Chris Fowler: Yeah, there's a great example. You do this, you become aware of somebody that you never expect to meet. You read about in this case, her achievements. And you're just in awe and you find a way to get connected. You make the approach. You let her know the mountains are important to you and some of the things that she has made important in her life. Her association with the Dalai Lama was the one who told her that she should make the mountains her calling. She actually studied under him. She's a friend of his as well as a mentee. So, she's got all these different facets. But just to meet her would be incredibly interesting. And so, we finally made it happen and struck up a sort of a long-distance friendship and stayed in touch. She put me in touch with the legendary Sherpa in Nepal that she knew very well who guided me and my brother and a buddy around Nepal this spring. I never would have met him if not through her.

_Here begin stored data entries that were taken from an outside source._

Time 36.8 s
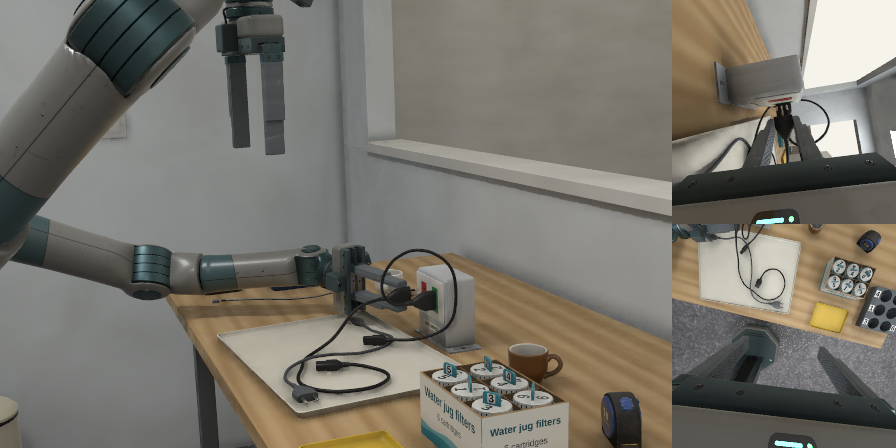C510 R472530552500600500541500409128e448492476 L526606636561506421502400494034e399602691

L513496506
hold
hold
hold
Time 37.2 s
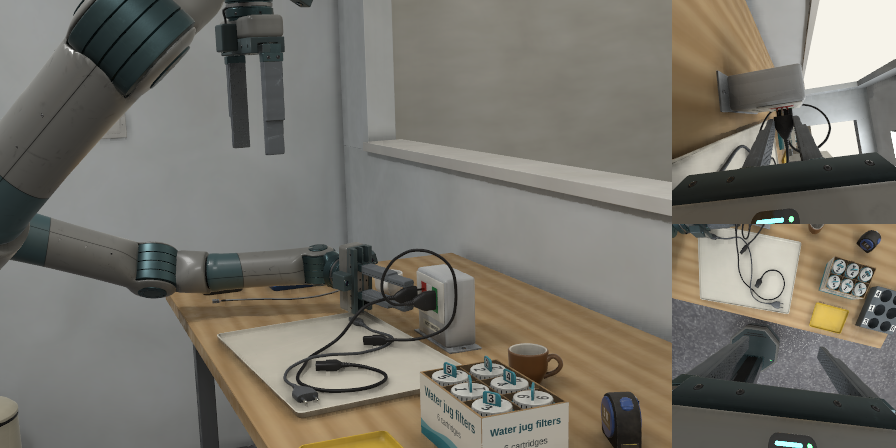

I am not the best at social networking and sort of like making the most of contacts and branching out and trying to keep my contacts file as robust as possible. I let opportunities go, but there are certain times in life where you say, wait a second, this is really a precious opportunity to get to know this person, to learn from her, to share with the people the context that she knows and continue to learn and grow. And it's been so cool. There haven't been many episodes that have provided that kind of opportunity – but that one did. And I am in a huge debt for connecting me with the sherpa who is the wisest dude I've ever met. He summited Everest 17 times. Lakpa Rita Sherpa is his name. He's got a company in Seattle called Khangri Experience. He takes people all over the world and yeah, he's become a friend too. A podcast for that reason has been wonderful.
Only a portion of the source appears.